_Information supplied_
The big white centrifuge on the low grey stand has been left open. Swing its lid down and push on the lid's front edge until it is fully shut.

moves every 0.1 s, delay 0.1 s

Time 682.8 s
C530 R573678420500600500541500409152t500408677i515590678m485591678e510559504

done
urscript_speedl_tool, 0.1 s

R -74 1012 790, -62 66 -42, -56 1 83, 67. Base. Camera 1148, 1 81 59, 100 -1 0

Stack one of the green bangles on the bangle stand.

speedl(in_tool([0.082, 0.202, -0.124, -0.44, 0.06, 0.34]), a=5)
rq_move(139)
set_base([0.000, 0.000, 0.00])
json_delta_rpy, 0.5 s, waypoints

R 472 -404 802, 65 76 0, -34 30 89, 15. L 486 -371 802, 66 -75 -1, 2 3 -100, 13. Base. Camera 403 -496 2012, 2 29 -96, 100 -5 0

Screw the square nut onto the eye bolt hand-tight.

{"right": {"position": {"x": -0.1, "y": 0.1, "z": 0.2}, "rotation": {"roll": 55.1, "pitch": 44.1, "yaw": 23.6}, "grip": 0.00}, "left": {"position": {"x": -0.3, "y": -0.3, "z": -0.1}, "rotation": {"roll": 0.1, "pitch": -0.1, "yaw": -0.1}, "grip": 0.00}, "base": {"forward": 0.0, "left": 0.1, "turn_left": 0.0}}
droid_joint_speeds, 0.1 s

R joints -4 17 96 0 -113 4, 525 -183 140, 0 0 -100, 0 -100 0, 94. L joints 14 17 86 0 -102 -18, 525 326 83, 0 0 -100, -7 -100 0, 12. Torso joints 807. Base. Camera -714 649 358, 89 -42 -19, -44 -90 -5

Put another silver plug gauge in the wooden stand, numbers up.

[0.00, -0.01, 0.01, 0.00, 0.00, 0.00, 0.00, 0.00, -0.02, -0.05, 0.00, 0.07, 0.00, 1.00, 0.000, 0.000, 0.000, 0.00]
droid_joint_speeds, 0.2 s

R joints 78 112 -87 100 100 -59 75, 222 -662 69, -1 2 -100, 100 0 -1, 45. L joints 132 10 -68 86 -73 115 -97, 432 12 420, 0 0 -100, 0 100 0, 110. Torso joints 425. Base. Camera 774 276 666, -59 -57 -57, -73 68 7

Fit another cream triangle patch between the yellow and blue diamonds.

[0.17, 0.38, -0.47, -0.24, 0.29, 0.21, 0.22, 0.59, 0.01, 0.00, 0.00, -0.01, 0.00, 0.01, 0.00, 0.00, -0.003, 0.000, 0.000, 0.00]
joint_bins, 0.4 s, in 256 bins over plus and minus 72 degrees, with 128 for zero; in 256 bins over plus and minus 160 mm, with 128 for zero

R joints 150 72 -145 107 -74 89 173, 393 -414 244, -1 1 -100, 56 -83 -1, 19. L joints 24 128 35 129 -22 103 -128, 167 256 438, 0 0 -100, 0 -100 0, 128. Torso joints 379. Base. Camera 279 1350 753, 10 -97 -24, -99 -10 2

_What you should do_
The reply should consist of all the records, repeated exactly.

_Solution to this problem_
The big white centrifuge on the low grey stand has been left open. Swing its lid down and push on the lid's front edge until it is fully shut.

moves every 0.1 s, delay 0.1 s

Time 682.8 s
C530 R573678420500600500541500409152t500408677i515590678m485591678e510559504

done
urscript_speedl_tool, 0.1 s

R -74 1012 790, -62 66 -42, -56 1 83, 67. Base. Camera 1148, 1 81 59, 100 -1 0

Stack one of the green bangles on the bangle stand.

speedl(in_tool([0.082, 0.202, -0.124, -0.44, 0.06, 0.34]), a=5)
rq_move(139)
set_base([0.000, 0.000, 0.00])
json_delta_rpy, 0.5 s, waypoints

R 472 -404 802, 65 76 0, -34 30 89, 15. L 486 -371 802, 66 -75 -1, 2 3 -100, 13. Base. Camera 403 -496 2012, 2 29 -96, 100 -5 0

Screw the square nut onto the eye bolt hand-tight.

{"right": {"position": {"x": -0.1, "y": 0.1, "z": 0.2}, "rotation": {"roll": 55.1, "pitch": 44.1, "yaw": 23.6}, "grip": 0.00}, "left": {"position": {"x": -0.3, "y": -0.3, "z": -0.1}, "rotation": {"roll": 0.1, "pitch": -0.1, "yaw": -0.1}, "grip": 0.00}, "base": {"forward": 0.0, "left": 0.1, "turn_left": 0.0}}
droid_joint_speeds, 0.1 s

R joints -4 17 96 0 -113 4, 525 -183 140, 0 0 -100, 0 -100 0, 94. L joints 14 17 86 0 -102 -18, 525 326 83, 0 0 -100, -7 -100 0, 12. Torso joints 807. Base. Camera -714 649 358, 89 -42 -19, -44 -90 -5

Put another silver plug gauge in the wooden stand, numbers up.

[0.00, -0.01, 0.01, 0.00, 0.00, 0.00, 0.00, 0.00, -0.02, -0.05, 0.00, 0.07, 0.00, 1.00, 0.000, 0.000, 0.000, 0.00]
droid_joint_speeds, 0.2 s

R joints 78 112 -87 100 100 -59 75, 222 -662 69, -1 2 -100, 100 0 -1, 45. L joints 132 10 -68 86 -73 115 -97, 432 12 420, 0 0 -100, 0 100 0, 110. Torso joints 425. Base. Camera 774 276 666, -59 -57 -57, -73 68 7

Fit another cream triangle patch between the yellow and blue diamonds.

[0.17, 0.38, -0.47, -0.24, 0.29, 0.21, 0.22, 0.59, 0.01, 0.00, 0.00, -0.01, 0.00, 0.01, 0.00, 0.00, -0.003, 0.000, 0.000, 0.00]
joint_bins, 0.4 s, in 256 bins over plus and minus 72 degrees, with 128 for zero; in 256 bins over plus and minus 160 mm, with 128 for zero

R joints 150 72 -145 107 -74 89 173, 393 -414 244, -1 1 -100, 56 -83 -1, 19. L joints 24 128 35 129 -22 103 -128, 167 256 438, 0 0 -100, 0 -100 0, 128. Torso joints 379. Base. Camera 279 1350 753, 10 -97 -24, -99 -10 2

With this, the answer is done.